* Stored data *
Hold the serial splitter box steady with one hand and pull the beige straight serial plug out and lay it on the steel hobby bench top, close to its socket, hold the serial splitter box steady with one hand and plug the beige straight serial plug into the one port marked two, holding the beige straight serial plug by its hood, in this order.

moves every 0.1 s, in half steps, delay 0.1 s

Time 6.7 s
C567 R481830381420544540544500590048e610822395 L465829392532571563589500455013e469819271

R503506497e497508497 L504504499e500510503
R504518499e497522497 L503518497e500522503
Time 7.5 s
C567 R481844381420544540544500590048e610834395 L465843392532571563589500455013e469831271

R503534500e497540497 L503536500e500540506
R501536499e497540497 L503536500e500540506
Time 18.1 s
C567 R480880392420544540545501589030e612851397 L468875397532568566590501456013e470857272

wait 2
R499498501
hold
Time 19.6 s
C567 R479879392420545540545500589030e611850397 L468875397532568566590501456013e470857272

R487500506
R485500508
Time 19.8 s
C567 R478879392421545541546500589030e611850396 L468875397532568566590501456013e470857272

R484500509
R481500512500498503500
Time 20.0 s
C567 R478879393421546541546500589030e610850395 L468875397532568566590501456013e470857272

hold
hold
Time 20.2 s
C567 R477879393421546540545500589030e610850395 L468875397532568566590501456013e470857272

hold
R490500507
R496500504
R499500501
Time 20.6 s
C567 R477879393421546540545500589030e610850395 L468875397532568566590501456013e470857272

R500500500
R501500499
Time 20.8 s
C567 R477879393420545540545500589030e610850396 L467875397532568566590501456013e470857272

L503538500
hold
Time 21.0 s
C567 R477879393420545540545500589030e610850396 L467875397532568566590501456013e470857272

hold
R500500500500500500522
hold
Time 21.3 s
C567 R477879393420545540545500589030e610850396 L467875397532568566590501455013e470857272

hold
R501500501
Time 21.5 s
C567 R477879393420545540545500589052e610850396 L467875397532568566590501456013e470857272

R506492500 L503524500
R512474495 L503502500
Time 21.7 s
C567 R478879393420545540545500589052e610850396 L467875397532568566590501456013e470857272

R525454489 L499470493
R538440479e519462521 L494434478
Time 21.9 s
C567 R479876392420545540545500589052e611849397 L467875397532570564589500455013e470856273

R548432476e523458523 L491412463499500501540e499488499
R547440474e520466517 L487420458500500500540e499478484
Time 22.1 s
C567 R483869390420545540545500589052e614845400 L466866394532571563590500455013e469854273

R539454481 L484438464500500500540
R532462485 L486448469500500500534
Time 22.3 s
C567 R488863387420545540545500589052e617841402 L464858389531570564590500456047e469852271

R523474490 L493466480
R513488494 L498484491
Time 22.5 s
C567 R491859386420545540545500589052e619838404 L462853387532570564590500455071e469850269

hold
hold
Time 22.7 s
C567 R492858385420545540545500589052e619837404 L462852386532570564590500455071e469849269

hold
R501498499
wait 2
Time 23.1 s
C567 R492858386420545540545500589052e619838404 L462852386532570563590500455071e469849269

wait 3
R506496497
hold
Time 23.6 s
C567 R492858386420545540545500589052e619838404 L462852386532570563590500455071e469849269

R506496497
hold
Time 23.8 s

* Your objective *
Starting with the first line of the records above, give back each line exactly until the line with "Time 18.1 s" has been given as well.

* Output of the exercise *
Hold the serial splitter box steady with one hand and pull the beige straight serial plug out and lay it on the steel hobby bench top, close to its socket, hold the serial splitter box steady with one hand and plug the beige straight serial plug into the one port marked two, holding the beige straight serial plug by its hood, in this order.

moves every 0.1 s, in half steps, delay 0.1 s

Time 6.7 s
C567 R481830381420544540544500590048e610822395 L465829392532571563589500455013e469819271

R503506497e497508497 L504504499e500510503
R504518499e497522497 L503518497e500522503
Time 7.5 s
C567 R481844381420544540544500590048e610834395 L465843392532571563589500455013e469831271

R503534500e497540497 L503536500e500540506
R501536499e497540497 L503536500e500540506
Time 18.1 s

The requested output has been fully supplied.